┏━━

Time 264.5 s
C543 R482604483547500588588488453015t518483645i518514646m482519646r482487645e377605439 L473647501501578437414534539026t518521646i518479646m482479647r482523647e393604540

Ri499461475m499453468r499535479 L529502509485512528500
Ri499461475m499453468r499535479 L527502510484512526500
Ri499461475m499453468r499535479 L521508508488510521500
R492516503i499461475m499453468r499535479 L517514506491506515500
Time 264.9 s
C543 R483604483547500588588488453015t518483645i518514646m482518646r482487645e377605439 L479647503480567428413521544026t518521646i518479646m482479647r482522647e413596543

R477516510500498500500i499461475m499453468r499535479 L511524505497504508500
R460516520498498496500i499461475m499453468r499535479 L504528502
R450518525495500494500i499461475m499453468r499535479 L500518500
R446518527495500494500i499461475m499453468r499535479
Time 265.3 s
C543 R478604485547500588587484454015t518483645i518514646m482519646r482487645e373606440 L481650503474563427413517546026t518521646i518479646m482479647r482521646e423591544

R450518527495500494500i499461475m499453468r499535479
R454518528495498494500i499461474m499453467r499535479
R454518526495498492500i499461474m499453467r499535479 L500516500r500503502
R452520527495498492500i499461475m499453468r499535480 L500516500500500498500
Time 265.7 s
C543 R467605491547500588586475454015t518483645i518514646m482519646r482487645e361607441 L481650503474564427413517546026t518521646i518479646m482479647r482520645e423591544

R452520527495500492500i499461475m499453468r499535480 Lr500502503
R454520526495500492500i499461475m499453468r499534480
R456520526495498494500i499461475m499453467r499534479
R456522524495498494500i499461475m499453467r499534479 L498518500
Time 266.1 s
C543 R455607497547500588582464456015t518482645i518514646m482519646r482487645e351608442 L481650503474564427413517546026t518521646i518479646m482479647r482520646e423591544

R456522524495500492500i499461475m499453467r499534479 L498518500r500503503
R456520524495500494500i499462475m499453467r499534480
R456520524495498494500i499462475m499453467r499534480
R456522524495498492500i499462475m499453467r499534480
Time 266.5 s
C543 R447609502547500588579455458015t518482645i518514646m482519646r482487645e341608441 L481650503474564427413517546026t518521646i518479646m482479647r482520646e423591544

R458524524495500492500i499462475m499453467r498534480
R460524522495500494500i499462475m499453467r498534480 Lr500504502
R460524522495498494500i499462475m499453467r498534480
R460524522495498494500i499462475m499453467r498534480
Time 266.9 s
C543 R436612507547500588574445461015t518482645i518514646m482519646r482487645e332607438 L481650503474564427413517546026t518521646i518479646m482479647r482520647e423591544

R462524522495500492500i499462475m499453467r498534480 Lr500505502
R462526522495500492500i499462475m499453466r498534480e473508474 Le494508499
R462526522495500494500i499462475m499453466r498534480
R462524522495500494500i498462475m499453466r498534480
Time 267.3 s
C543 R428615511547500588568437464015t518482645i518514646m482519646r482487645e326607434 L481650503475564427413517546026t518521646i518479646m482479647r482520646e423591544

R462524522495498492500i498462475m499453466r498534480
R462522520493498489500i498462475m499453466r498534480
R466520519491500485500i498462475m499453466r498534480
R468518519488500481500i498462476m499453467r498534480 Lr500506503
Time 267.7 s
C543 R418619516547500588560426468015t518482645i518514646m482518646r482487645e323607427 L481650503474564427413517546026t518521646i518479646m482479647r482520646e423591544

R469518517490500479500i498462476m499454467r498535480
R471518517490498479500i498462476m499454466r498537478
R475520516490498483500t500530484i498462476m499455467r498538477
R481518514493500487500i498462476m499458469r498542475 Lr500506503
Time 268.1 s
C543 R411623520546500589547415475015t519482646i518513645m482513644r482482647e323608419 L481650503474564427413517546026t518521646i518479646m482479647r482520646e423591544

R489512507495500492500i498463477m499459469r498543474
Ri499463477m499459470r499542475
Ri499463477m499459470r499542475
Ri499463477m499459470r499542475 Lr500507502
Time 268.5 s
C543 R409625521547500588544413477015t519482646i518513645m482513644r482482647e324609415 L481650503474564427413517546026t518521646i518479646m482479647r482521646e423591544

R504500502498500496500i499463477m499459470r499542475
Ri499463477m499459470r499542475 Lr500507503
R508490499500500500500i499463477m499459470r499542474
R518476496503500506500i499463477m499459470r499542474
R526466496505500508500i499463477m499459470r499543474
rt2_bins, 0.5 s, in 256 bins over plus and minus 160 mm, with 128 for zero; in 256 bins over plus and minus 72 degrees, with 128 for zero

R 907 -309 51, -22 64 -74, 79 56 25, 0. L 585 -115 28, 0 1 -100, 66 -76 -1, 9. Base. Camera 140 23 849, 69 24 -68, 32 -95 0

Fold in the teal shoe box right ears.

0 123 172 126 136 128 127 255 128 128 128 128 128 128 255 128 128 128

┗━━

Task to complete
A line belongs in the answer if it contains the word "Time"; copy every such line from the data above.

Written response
Time 264.5 s
Time 264.9 s
Time 265.3 s
Time 265.7 s
Time 266.1 s
Time 266.5 s
Time 266.9 s
Time 267.3 s
Time 267.7 s
Time 268.1 s
Time 268.5 s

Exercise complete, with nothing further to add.